Recalling a theme I heard throughout the Public Media Conference this year, I have been experimenting with a Google tool designed to tag and curate content. I have used Google Reader before, but never really thought it did anything that useful that my Outlook didn’t do. Then I found the Shared Items feature. What’s neat about this is not that you can share interesting information with other Google Readers users, which you can; but that you can pull in RSS feeds as well as make note of any webpage using the Google Reader bookmarklet, tag individual items, and output the stream of information as a standard RSS feed that could be subscribed to by anyone, or even fed to another CMS or social media system. This seems like a very simple way to ingest just about any kind of interesting content (text, podcast, video, etc.) and aggregate it into a standard format with very little editting or coding. I think it is a great way for staff at a media organization to share items that they think might edify their audience, and since it produces a standard format, it could easily be integrated into the organizations website or fed directly to subscribers.
You can find an RSS feed of items that I have tagged as #publicmedia here.

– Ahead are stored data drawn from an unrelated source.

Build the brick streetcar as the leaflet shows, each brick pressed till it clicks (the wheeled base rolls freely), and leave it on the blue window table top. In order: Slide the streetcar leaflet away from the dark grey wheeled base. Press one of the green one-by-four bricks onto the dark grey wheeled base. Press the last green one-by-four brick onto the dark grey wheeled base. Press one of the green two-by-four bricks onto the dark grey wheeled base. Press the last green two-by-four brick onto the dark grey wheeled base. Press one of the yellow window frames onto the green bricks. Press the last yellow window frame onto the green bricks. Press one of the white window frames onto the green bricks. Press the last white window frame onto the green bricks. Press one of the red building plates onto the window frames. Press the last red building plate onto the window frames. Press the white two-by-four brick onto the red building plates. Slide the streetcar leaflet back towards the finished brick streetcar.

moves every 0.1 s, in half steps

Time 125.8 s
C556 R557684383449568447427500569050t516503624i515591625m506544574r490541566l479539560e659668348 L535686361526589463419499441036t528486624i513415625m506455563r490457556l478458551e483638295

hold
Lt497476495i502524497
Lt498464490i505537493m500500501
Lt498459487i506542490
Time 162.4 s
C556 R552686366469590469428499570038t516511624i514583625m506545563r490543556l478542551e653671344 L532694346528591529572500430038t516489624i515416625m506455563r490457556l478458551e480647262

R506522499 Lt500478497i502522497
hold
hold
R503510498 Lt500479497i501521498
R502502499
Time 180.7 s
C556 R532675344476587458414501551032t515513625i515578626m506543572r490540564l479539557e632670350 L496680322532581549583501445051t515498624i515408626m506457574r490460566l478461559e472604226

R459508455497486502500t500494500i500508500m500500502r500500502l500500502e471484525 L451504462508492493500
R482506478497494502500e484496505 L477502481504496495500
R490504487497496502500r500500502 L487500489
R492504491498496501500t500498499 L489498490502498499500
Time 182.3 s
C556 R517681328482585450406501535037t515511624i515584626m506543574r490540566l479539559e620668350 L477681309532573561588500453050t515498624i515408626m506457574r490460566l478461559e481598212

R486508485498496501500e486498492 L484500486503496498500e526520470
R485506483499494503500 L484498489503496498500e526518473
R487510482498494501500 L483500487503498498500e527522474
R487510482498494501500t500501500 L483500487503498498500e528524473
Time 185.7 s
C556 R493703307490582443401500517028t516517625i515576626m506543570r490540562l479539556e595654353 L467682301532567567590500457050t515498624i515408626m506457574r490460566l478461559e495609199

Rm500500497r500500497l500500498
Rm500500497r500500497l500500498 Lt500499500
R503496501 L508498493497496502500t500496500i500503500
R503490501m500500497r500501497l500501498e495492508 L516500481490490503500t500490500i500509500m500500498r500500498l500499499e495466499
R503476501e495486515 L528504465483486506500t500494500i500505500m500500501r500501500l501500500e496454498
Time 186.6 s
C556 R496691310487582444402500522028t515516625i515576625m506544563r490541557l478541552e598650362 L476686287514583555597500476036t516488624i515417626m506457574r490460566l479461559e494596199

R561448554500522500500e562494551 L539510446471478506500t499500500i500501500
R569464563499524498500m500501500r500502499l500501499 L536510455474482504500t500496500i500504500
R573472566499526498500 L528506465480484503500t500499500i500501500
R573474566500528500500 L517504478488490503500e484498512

My friend Kevin Reynan from the Open Media Project traveled to SXSW in Austin last week, and captured an interview with Lawrence Lessig…you know, the Stanford law professor and the guy behind Creative Commons.
(Kevin says “please thank whoever paid for the beer and food and the PBS happy hours during SXSW. I went there several times, but never met anyone who actually worked for PBS. Probably not the best use of your marketing dollars, but I appreciated it.”)
Anyway, Lessig has some semi sharp words for PBS relative to open content, or lack thereof, in public TV practice. PBS wants to protect its rights to distribute and properly monetize PBS productions, and I completely get that. But I have long argued for drawing a line between content that is expensive, heavily-produced, and highly marketable, and another class of content whose value in the public domain exceeds its private value. That line would often be fuzzy and hard to define, but I believe we have an obligation to try and draw it.
Here’s an example: Ken Burns’ new documentary, National Parks, begins airing this fall. Ken Burns and PBS are the rights holders to the documentary. They’ll use it during pledge drives, sell DVDs, and monetize it however they (and stations) can, all of which is appropriate. But doesn’t the general public have a stake in the production beyond this? Our (too small) tax contributions help pay for it, as does corporate underwriting and possible grant money. Most important, our continued investment and support of a public broadcasting system enables Ken Burns and PBS to produce and air the documentary in the first place. So how about making available lots of beautiful HD footage of national parks freely available for download? Stuff left on the cutting room floor, full-length interviews, images, whatever…all of this would be of great interest to lots of people if they could get their hands on it. This content would enrich us generally…but will probably never be released.
An objection to releasing it would be the cost of doing so. This is another argument for funding the American Archive, so important A/V materials like this can be preserved, and all citizens can benefit from a larger view of our lives and times. It’s critical that we make that happen…and that we clarify the rights to public media. My point of view is, making public media truly public should be the norm, not the exception.